I do not believe that it is possible to have data reduction that is free of bias. The method that you suggest, providing a _graph_ of intensity versus runtime, is _much_ better than the simple 'pairs of numbers score' the rest of us have been discussing. With a graph you _know_ if the light output remained on full and then fell off sharply, or fell of to 75% at the very beginning, but then held on for a long time at that plateau, or something else.

But the graph is quite a bit more data than a single pair of numbers; in essence you are doing less data reduction, so your results are fairer. But even your suggested method has its built in bias. For example, you compare intensity, rather than total light output, which means that a system with a tight beam reflector will 'look better' on paper than a system that produces the same total light output, but in a broader beam. Additionally, what happens if as the light is used, the intensity falls off around the edges, but stays the same in the center? Total light output could go way down, but the intensity measurement would stay the same. (Hmm, maybe I should figure out a way to do just this...I could see it being quite useful /ubbthreads/images/graemlins/smile.gif

-Jon
 
[ QUOTE ]
Non-regulated lights
Perhaps a light would be considered non-full-brightness when it falls to 50% of it?s light output with a given cell type.

[/ QUOTE ]

The reason this won't work is that the alkaline discharge curve is non-linear. 25% dropoff is attained very early on, as is 50% while 75% and 90% take a long time, especially with LED lights. By stating times for brightness levels of 75%, 50%, 25% and 10% you can figure out the actual curve.

Examples:

Non regulated light:

75% = 20 min
50% = 2 hours
25% = 7 hours
10% = 24 hours

Regulated light

75% = 4 hours
50% = 4 hours 10 minutes
25% = 4 hours 15 minutes
10% = 9 hours

Semi-Regulated light:

75% = 2 hours
50% = 3 hours
25% = 4 hours
10% = 24 hours

If I were just to state that 50% was at 2 hours the assumption in the mind of the consumer would be that 75% was at 1 hour and 25% would be at 3 hours since most people think in terms of linear curves unless told otherwise...

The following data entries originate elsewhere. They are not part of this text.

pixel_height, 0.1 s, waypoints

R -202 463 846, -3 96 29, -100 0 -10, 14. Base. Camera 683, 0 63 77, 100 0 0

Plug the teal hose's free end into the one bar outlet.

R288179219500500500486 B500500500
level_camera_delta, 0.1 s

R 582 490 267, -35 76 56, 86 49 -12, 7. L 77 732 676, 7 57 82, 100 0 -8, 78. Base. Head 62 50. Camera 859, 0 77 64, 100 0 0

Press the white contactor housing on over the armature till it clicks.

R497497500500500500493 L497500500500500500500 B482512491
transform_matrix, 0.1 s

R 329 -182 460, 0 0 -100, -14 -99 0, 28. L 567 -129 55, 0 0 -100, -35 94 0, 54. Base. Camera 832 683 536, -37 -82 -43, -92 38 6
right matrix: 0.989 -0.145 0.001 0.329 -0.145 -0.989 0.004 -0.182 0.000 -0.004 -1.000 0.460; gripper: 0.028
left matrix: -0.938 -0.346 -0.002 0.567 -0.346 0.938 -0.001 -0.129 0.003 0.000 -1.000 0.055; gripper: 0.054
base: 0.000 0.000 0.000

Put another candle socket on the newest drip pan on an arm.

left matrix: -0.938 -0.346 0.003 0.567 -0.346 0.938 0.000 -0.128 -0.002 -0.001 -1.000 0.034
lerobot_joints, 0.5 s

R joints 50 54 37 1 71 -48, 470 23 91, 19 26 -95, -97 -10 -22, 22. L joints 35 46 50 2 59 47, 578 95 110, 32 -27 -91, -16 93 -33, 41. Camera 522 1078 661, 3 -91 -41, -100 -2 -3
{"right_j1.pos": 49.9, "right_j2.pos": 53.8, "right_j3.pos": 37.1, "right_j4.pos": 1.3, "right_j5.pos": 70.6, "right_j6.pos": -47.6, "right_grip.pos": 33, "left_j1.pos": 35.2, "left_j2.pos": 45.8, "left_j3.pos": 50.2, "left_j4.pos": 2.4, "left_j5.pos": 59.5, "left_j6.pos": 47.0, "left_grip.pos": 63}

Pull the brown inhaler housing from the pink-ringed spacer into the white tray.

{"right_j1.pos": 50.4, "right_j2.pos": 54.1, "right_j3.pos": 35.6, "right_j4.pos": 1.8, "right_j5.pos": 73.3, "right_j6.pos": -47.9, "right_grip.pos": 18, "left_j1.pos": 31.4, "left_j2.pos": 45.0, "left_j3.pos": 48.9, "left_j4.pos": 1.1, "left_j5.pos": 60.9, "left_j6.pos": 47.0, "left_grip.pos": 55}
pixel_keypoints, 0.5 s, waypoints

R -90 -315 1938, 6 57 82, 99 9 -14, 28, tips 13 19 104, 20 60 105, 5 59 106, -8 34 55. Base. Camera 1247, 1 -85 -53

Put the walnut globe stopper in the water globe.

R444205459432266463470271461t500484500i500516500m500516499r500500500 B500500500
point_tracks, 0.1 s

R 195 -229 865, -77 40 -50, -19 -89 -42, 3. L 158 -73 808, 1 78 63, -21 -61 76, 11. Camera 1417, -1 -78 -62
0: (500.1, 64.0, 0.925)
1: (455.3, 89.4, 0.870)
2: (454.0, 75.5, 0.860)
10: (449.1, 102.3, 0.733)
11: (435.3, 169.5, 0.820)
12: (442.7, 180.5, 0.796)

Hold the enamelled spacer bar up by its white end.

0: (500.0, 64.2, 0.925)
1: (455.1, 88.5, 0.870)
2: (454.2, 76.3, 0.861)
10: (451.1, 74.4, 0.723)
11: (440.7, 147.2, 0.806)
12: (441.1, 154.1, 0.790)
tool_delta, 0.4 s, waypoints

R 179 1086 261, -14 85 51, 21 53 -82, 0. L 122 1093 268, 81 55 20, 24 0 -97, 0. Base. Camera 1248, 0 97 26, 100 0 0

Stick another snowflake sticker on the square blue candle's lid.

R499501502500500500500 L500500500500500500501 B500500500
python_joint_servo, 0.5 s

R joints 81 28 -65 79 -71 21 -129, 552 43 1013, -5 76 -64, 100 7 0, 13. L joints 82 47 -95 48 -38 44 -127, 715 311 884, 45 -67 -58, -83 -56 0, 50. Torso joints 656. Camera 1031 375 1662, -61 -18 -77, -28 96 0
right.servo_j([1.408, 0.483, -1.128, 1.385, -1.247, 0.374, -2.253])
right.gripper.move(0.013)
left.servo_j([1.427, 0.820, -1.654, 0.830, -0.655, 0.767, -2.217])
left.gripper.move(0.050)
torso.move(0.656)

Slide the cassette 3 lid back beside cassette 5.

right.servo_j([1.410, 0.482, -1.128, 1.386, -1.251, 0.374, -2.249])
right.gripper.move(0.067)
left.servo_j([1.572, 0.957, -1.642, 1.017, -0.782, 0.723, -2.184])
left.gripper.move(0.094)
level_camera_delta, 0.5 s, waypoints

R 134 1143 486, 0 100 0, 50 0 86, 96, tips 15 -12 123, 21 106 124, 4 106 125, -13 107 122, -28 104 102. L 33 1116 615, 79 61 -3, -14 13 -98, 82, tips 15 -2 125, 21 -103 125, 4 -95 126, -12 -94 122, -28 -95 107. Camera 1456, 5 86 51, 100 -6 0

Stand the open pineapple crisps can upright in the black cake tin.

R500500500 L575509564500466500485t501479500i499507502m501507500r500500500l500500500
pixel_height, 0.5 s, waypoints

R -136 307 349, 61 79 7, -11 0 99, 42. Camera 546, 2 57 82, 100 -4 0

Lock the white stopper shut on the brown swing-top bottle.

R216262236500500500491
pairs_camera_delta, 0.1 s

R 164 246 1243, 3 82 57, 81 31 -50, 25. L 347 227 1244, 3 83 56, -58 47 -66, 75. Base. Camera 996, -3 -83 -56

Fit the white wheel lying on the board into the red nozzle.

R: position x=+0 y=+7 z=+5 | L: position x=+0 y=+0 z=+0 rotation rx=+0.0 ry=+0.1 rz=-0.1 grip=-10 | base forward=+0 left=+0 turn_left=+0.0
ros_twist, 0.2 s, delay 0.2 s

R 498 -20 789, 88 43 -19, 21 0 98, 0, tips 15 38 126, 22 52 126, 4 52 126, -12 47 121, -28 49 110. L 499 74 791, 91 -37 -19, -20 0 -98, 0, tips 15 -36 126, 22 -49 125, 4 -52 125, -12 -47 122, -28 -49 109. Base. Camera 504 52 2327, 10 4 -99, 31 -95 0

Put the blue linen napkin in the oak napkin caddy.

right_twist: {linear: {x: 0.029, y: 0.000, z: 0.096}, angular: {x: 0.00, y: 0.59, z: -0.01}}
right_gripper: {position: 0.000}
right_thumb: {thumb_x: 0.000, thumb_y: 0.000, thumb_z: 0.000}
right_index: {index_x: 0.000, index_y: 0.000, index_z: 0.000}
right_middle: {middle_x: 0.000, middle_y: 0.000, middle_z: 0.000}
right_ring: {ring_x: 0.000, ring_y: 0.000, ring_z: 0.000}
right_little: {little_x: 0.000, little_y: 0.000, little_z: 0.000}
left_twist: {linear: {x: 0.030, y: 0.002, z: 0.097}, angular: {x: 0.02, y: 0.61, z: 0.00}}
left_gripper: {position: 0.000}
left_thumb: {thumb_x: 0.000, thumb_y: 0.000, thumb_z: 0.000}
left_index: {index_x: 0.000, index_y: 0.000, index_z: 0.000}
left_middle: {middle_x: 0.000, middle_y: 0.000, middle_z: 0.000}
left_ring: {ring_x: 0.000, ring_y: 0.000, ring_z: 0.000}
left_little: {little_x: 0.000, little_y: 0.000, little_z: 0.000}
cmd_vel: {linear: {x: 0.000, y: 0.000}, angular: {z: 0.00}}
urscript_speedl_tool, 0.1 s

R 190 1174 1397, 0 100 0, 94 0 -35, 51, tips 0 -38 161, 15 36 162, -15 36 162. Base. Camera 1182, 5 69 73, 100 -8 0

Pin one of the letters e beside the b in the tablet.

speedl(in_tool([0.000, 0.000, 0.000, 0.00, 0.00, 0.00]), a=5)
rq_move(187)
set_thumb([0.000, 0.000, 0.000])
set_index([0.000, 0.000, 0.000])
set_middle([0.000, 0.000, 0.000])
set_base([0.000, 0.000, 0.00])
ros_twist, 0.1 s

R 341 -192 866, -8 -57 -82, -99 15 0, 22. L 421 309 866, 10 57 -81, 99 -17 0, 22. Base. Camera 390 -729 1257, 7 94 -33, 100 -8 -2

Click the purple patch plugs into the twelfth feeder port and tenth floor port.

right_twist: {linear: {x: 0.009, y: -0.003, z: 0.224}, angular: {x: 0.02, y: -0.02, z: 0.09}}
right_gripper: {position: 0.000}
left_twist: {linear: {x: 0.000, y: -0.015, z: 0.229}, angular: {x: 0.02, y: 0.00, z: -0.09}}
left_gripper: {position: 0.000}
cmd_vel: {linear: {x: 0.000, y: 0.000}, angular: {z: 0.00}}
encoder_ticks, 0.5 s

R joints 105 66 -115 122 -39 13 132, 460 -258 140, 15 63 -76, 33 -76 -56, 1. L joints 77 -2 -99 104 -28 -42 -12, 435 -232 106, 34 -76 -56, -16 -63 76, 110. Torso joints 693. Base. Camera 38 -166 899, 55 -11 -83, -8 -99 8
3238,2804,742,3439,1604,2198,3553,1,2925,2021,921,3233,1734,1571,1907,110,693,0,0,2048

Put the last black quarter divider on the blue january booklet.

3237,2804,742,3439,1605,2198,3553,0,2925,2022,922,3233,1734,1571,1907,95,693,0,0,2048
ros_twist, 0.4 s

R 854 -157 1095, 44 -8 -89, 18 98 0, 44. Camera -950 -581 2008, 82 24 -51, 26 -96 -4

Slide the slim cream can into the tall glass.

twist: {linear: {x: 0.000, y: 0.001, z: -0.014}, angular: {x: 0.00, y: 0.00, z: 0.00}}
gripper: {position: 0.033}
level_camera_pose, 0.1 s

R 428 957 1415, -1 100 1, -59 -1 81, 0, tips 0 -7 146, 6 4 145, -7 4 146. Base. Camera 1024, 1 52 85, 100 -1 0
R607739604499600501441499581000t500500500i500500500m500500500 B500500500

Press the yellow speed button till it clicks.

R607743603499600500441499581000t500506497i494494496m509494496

A graph of output over time is the only way for runtime to be completely accurately displayed. Barring that, a list of percentages at intervals will work, although not perfectly.
 
We need to make it a few numbers, say two - so that people can quickly judge the products, yes - it will make some products look GREAT and others look BAD; but it will allow a STANDARD to judge flashlights by

I am so tired of seeing meaningless claims on products, like a LED flashlight with 10x5mm LEDs that puts out 10,000 cp

A customer came up to me at our booth one time with a flashlight that used 2x123 batteries and drove a 5w Luxeon, it put out a **LOT** of light, but it could only run that LED for about 5mins !

I would like to see my standard "resumed" as:

LUMENS/MINS till 1/2 brightness

And used "across the board" for all products
 
Quickbeam's system seems very fair and very adaptable all types of lights, and easily printed on packaging or typed onto CPF. Not all of us have mastered posting pictures, let alone graphing output from an analog instrument. /ubbthreads/images/graemlins/smile.gif It's simple, quick, and conveys most of the information most people need, without graphs.

I feel the most important thing to combat is the "thousands of hours" claims by some marketeers.
 
I disagree, one standard for all - it would be fair and honest; the customer could easily compare products without having to worry about type of flashlight, when the customer pushes the button he/she wants light; how the internal operation of the flashlight works doesn't interest the customer

When I use a voltmeter to measure a battery, it doesn't matter what kind of battery it is - I still use the same voltmeter, some batteries measure higher - some lower
 
[ QUOTE ]
yes - it will make some products look GREAT and others look BAD;

[/ QUOTE ]

...which is exactly why the industry won't adapt to that kind of a standard. If my products look bad, especially to an unfair degree, I wouldn't use that method. Graphs and/or listed percentages don't make any product look good or bad, they just state facts. Let the consumer then decide if the runtime matches their need. Plus it doesn't matter how the light output is measured - Lux, foot candles, lumens, etc. 50% output is 50% no matter what...

Now everything I've said has to do with RUNTIME versus a generic axis called "LIGHT OUTPUT". That's why it will work. Once you start adding in lumens, candlepower, foot-candles, etc. it will get too confusing - there is simply no way to give this information to the consumer without them being very well educated on the subject.

For example, if I use LUX or foot-candles, that's only telling me the throw of the beam due to differing optics and reflectors. Plus these will give different readings if measured at different distances. They don't tell anytihg about beam width and brightness of the corona. If I use Lumens, that only tells me total output, not how well the beam throws, the quality of the beam, and how wide of a beam is put out by the light...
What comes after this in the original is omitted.